FIG. 24 is a block diagram schematically illustrating a system for continuous integration and deployment of a service model using a deep learning framework according to an embodiment of the present invention. FIG. 25 is a block diagram illustrating a repository, a controller, and an edge server of FIG. 24. FIG. 26 is a block diagram of the controller of FIG. 24. FIGS. 27 and 28 are block diagrams of the edge server of FIG. 24. FIG. 29 is a signal flow diagram illustrating a method for continuous integration and deployment of a deep learning framework application service model of the system of FIG. 24. The following description refers to FIGS. 1 to 23.

Referring to FIG. 24, a system for continuous integration and deployment of a service model using a deep learning framework may include a distributed deep learning training cloud 60, a software configuration management (SCM) repository 65, a controller 70, and a plurality of edge servers 80.

The distributed deep learning training cloud 60 may include a plurality of distributed servers, each including a deep learning framework application query-based deep learning database server, and a main server configured to manage these distributed servers, enabling distributed training for learning models. In this embodiment, the main server and the plurality of distributed servers correspond to the main server 40 and the plurality of distributed servers 41 to 43 in FIGS. 10 to 23, and their general functions are as described above.

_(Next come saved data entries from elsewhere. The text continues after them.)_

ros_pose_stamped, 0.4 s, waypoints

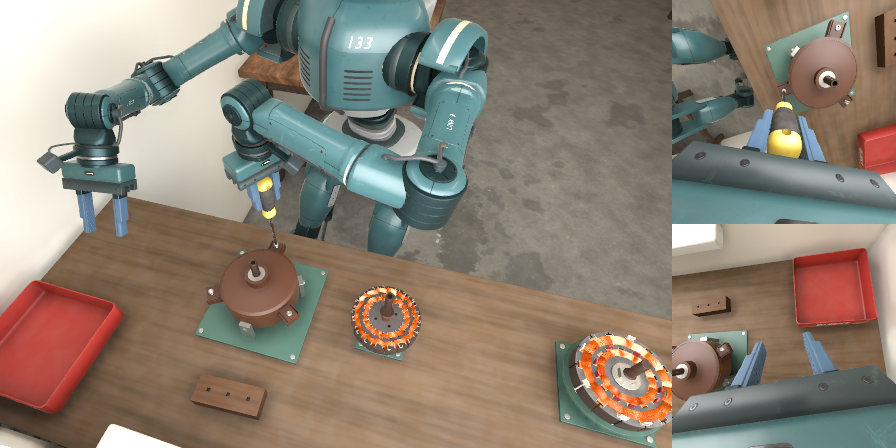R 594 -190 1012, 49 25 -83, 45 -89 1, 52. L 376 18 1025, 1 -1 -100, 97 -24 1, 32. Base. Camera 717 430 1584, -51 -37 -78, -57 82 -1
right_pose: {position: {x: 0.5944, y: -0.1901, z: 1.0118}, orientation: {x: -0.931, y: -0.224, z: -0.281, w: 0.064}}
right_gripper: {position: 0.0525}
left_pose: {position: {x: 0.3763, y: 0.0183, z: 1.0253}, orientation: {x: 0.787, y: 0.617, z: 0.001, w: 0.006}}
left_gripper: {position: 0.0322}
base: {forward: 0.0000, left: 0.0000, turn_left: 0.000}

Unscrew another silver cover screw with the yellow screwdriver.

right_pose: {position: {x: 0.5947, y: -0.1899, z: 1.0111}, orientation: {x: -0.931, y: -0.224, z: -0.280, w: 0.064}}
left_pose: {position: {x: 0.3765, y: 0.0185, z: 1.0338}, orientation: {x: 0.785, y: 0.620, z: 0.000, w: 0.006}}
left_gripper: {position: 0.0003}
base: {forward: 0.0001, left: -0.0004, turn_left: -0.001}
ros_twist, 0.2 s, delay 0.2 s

The distributed deep learning training cloud 60 may perform distributed deep learning training by selecting an appropriate learning model in response to a train query that requests a specific function. The distributed deep learning training cloud 60 may include various service models that are learning models subjected to distributed deep learning training. A service model may be realized by a service model table. The service model table may correspond to the inference model table Ti described above.

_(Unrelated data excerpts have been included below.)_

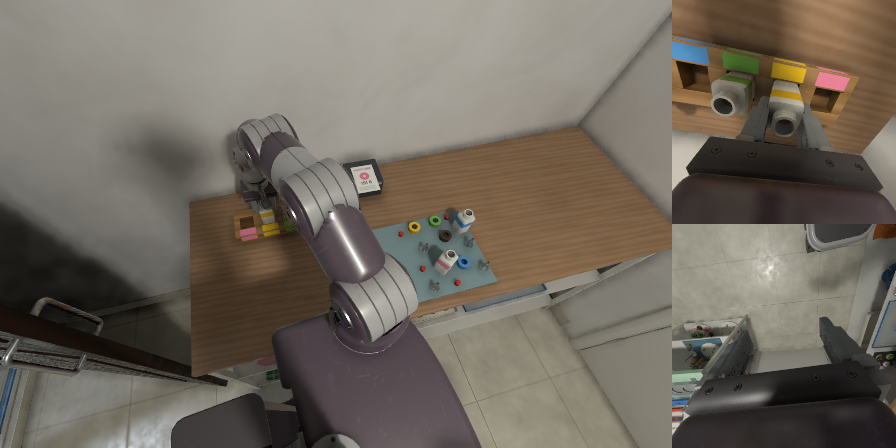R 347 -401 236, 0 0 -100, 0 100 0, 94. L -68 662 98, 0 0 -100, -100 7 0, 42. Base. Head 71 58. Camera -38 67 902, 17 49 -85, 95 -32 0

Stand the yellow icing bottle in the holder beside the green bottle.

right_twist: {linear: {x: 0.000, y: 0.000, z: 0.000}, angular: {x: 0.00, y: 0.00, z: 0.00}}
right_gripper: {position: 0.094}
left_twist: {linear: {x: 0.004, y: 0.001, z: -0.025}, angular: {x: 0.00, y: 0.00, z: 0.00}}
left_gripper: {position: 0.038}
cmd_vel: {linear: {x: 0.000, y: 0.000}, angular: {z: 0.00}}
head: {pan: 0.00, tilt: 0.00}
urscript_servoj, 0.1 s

When the service model table is generated, the distributed deep learning training cloud 60 may transmit (commit) the generated service model table to the SCM repository 65.

The SCM repository 65 may store the service model table, which is the outcome of distributed training for a service model. The SCM repository 65 may store information regarding the latest version of service model table and its change history. The SCM repository 65 may be any one or a combination of, for example, GitHub, Git, subversion, docker hub.

Referring to FIG. 25, the SCM repository 65 may include various service model tables S/M_1 table to S/M_3 table that provide different service models, as well as an updated version table updated S/M_1 table.

Referring to FIG. 24, the controller 70 is a type of command computer that controls the system for continuous integration and deployment of a service model using a deep learning framework, and is capable of performing various and complex functions.

Referring to FIG. 25, the controller 70 may include a SW configuration management (SCM) function unit 71 and a SW deployment unit 75.

The SCM function unit 71 may automatically handle processes such as revision of service model tables, version management, backup, and rollback processes. These processes may be implemented using known environments and/or methods that provide “continuous integration” (CI) services.

The SW deployment unit 75 may continuously deploy a generated or updated service model table to the plurality of edge servers 80. Continuous deployment (CD) may refer to releasing the continuously integrated service model table, making it usable on the plurality of edge servers 80.

Referring to FIG. 24, the edge server (ES) 80 may deploy computing resources at the edge of a network to provide a computing service at a location within a user's proximity or close to where a service is needed.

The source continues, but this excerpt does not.